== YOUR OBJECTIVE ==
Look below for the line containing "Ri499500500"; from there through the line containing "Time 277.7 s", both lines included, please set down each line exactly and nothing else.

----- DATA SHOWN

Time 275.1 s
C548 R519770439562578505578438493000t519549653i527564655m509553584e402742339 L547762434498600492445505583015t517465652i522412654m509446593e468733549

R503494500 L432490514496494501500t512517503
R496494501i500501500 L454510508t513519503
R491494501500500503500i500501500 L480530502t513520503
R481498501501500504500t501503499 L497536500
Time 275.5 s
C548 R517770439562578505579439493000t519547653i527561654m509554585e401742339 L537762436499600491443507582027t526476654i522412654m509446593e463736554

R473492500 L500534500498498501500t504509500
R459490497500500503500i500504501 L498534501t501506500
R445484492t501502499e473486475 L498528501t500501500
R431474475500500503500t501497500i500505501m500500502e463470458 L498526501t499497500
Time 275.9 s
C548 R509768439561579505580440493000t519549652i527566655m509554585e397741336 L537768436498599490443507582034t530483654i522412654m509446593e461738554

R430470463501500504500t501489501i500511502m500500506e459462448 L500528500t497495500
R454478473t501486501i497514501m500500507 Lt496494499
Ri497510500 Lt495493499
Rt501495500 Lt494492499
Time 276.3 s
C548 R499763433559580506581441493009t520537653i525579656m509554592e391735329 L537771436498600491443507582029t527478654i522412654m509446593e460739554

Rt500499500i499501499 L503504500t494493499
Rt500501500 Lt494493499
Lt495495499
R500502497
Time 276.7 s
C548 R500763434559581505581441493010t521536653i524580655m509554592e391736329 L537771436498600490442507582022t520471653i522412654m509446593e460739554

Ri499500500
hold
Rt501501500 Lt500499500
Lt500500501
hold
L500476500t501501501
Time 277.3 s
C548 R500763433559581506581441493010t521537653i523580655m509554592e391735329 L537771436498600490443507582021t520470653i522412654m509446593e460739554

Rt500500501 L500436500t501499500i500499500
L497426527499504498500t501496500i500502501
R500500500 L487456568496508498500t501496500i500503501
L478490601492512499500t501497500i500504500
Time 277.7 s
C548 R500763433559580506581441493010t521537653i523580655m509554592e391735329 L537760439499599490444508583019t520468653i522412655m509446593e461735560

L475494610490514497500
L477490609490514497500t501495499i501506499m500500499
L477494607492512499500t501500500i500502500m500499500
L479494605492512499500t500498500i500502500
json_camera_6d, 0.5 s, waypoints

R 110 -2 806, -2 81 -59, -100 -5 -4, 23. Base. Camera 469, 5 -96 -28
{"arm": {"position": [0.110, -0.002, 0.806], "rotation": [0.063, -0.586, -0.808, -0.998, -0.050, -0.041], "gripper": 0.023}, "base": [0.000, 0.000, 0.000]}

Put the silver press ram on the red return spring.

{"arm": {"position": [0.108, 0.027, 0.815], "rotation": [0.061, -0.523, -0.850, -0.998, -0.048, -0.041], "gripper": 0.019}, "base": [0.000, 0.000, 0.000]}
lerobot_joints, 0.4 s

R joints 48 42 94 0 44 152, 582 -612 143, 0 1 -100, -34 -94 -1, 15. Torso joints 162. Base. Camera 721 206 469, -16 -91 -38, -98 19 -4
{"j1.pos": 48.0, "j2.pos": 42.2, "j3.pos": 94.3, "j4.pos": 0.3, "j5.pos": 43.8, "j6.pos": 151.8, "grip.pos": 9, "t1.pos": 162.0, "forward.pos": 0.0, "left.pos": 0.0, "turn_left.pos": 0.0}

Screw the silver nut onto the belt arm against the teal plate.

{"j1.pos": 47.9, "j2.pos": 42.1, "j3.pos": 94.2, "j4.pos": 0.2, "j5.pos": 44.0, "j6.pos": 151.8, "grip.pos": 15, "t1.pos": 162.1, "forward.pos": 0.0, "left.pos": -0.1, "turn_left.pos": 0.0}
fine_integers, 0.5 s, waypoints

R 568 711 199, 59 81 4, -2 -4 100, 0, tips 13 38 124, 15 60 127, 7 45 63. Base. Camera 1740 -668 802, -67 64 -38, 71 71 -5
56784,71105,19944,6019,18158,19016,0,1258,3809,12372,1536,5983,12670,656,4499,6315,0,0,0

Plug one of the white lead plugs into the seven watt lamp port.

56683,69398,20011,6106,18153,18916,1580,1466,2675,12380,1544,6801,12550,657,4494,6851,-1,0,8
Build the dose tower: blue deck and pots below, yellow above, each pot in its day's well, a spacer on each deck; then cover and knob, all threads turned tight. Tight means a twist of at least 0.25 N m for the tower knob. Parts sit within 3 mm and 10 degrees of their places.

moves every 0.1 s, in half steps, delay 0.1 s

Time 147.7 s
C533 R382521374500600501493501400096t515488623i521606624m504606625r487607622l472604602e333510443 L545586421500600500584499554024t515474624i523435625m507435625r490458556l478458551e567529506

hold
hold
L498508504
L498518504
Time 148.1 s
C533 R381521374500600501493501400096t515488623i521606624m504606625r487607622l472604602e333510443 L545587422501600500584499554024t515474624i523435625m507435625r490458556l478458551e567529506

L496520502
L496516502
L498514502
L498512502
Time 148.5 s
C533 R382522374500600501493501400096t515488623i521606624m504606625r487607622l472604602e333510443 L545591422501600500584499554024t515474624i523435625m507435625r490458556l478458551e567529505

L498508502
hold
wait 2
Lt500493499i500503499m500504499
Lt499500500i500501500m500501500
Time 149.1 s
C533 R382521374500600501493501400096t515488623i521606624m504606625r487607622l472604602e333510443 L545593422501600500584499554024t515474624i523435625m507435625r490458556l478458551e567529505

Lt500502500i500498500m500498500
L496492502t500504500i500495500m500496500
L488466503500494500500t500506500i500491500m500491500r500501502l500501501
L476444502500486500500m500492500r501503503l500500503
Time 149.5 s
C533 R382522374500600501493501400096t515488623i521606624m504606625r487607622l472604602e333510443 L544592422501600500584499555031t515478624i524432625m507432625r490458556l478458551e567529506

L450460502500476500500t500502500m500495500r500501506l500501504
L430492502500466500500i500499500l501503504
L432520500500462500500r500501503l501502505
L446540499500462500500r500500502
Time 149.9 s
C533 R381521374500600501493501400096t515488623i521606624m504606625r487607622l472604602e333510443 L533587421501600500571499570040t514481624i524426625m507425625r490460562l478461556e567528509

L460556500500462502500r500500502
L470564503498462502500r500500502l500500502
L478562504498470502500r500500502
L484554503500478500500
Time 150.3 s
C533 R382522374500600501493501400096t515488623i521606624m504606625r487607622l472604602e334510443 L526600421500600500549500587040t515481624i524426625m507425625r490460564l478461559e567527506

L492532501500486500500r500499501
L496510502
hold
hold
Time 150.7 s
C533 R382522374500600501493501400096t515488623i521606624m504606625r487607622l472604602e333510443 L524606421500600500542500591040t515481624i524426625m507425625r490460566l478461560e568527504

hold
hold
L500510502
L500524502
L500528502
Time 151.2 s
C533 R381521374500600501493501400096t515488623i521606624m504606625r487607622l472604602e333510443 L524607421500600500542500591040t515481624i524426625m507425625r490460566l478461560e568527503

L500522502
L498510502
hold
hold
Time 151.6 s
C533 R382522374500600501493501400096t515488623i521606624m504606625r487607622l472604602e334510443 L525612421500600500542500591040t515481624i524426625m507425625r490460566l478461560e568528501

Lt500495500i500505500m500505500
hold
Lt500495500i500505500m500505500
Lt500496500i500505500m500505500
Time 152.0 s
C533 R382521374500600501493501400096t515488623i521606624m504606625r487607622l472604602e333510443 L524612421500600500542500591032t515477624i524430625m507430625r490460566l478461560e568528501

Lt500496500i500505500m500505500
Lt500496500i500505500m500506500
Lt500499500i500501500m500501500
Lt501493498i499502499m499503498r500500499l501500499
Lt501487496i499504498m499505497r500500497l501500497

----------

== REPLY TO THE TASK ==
Ri499500500
hold
Rt501501500 Lt500499500
Lt500500501
hold
L500476500t501501501
Time 277.3 s
C548 R500763433559581506581441493010t521537653i523580655m509554592e391735329 L537771436498600490443507582021t520470653i522412654m509446593e460739554

Rt500500501 L500436500t501499500i500499500
L497426527499504498500t501496500i500502501
R500500500 L487456568496508498500t501496500i500503501
L478490601492512499500t501497500i500504500
Time 277.7 s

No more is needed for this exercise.